C’est durant les trois derniers jours de novembre qu’on a observé une brusque remontée du nombre de cas, nous ramenant au niveau de la fin Août, avec plus de 400 cas hebdomadaires.
De la même manière que les experts épidémiologistes n’avaient pu décrypter cette tendance baissière, qui semblait inexorable et avait même pu résister au Grand Magal de Touba, les causes du rebond actuel demeurent encore inconnues. Certes, nos autorités ont pris la mauvaise habitude de se défausser sur les populations, trop rapidement accusées de manque de compliance des populations avec les mesures de prévention.
Il ne fait aucun doute qu’il y a eu un net relâchement de nos concitoyens, dont la plupart avaient cessé de porter des masques de protection, pratiquant de moins en moins le lavage des mains et ayant renoué avec les grands rassemblements, allant des simples cérémonies familiales aux anniversaires de formations politiques…
Cela n’en dédouane pas, pour autant nos décideurs, auxquels on peut reprocher certaines erreurs. Pour éviter l’installation, dans notre pays, d’une deuxième vague, qui serait fatale à nos économies chancelantes, il urge d’apporter des correctifs concernant le dépistage, l’engagement communautaire, le communication, la résilience du système sanitaire…
Il serait judicieux de profiter de la baisse du nombre de cas pour adopter une stratégie de dépistage permettant d’avoir une meilleure visibilité de la pandémie. Le but visé est d’identifier tous les cas positifs index et secondaires (même chez les asymptomatiques) et de les isoler en vue de ralentir la propagation du coronavirus.
Grâce aux nouveaux tests (antigéniques, salivaires, rapides), il y a de nouvelles opportunités pour corriger et renforcer la stratégie du test – track – treat. À ce propos, il serait pertinent de revoir les directives limitant les tests de dépistage aux seuls patients présentant des symptômes et à ceux asymptomatiques mais jugés vulnérables (âge supérieur à 50 ans et/ou présence de comorbidités). De même, il est plus que temps de diffuser les résultats de l’enquête de séroprévalence, qui se font toujours désirer.
Sur le plan de la gouvernance, le Parlement doit prendre son rôle d’évaluation des politiques publiques plus au sérieux, car beaucoup trop de zones d’ombre persistent sur la gestion du fonds force covid-19, durant la première vague.

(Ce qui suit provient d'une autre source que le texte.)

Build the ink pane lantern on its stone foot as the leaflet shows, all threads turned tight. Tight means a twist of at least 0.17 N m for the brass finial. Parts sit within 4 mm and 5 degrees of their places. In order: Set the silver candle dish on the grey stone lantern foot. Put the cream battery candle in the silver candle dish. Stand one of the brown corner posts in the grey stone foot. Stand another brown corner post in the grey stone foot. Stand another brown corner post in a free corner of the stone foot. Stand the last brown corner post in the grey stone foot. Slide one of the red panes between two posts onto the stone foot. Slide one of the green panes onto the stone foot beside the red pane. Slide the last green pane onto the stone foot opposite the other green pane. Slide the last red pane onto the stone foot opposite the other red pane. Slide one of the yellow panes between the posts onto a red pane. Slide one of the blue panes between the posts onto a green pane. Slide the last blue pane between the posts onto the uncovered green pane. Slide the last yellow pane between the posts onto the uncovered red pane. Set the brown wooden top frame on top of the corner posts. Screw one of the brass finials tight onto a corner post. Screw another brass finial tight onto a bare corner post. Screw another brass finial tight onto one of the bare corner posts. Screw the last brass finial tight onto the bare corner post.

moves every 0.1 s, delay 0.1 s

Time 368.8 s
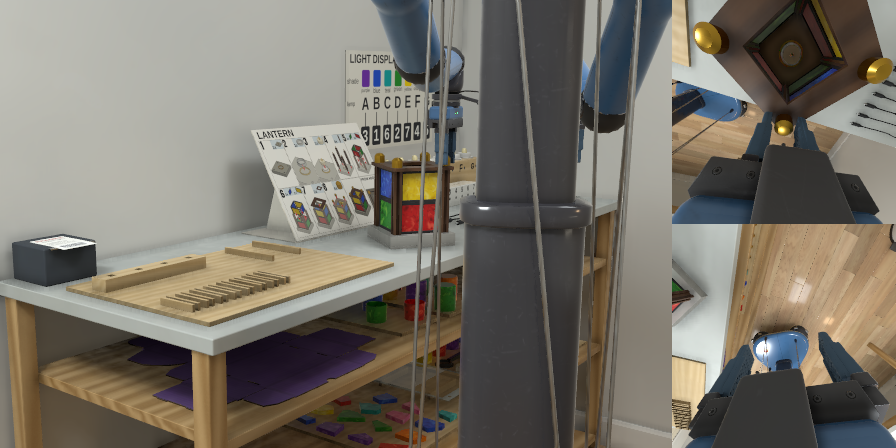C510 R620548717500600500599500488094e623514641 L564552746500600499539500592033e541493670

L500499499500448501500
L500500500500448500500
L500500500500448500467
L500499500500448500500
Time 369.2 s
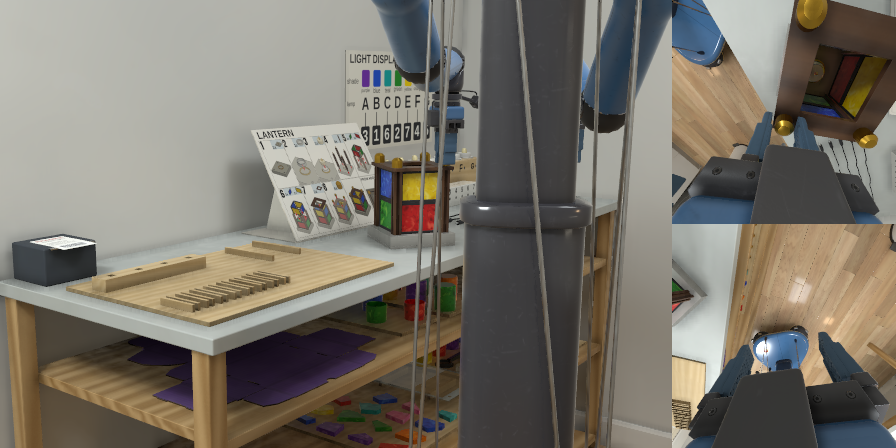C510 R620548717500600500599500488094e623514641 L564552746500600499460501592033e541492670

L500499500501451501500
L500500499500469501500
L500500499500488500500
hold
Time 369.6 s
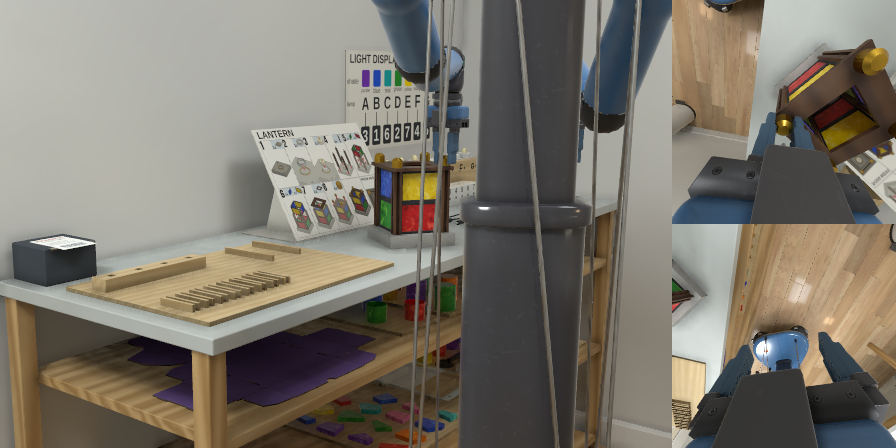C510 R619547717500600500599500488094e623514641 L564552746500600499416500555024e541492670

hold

Il y a même eu des refus manifestes de reddition de comptes de la part de certains ministres proches du président de la République, qui au lieu d’être sanctionnés ont été subrepticement promus à d’autres stations gouvernementales plus juteuses.

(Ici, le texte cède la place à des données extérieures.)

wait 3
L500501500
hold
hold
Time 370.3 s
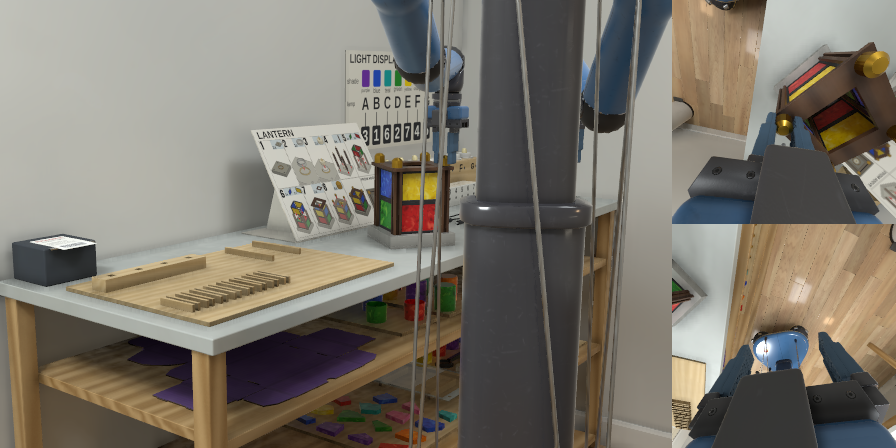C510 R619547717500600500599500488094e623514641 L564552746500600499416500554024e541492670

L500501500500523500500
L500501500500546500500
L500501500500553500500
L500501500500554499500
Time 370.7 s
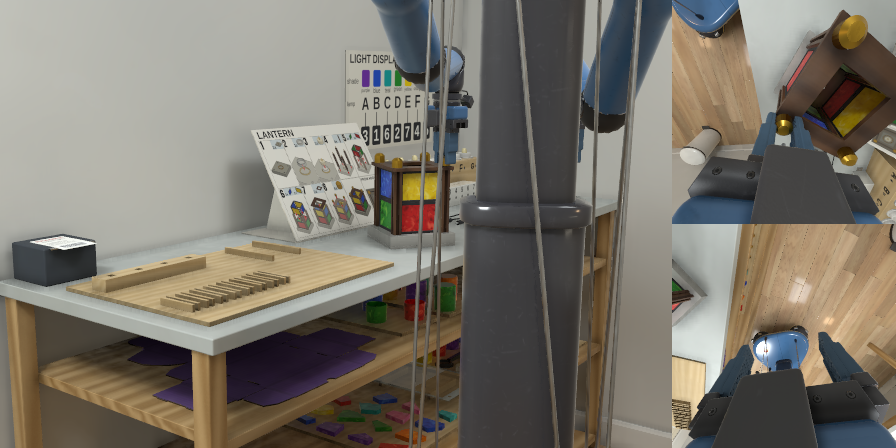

Le système sanitaire déjà rudement éprouvé par la première vague de la pandémie se trouve dans une situation de vulnérabilité accrue. Même s’il faut se féliciter du plan d’investissement récemment élaboré par le gouvernement sénégalais, il faudrait faire droit à l’exigence, de procéder, le plus vite possible à des investissements plus importants et à et des réformes adéquates du système sanitaire.
Parmi celles ci, figure en bonne place la perennisation de l’engagement communautaire, qui ne doit plus être ponctuel et épisodique mais durable et devenir une composante incontournable de l’action sanitaire globale.
La maîtrise de la pandémie de COVID-19 ne passera pas par les seuls vaccins récemment découverts, eux-mêmes, objet de tant de controverses et de rumeurs. Une sortie heureuse à cette crise sanitaire (et des prochaines à venir) passera obligatoirement par une communication véridique résultant de rapports de confiance entre les élites et les masses populaires, reposant sur une rupture radicale avec les styles de gouvernance calamiteux et obsolètes jusque-là en vigueur.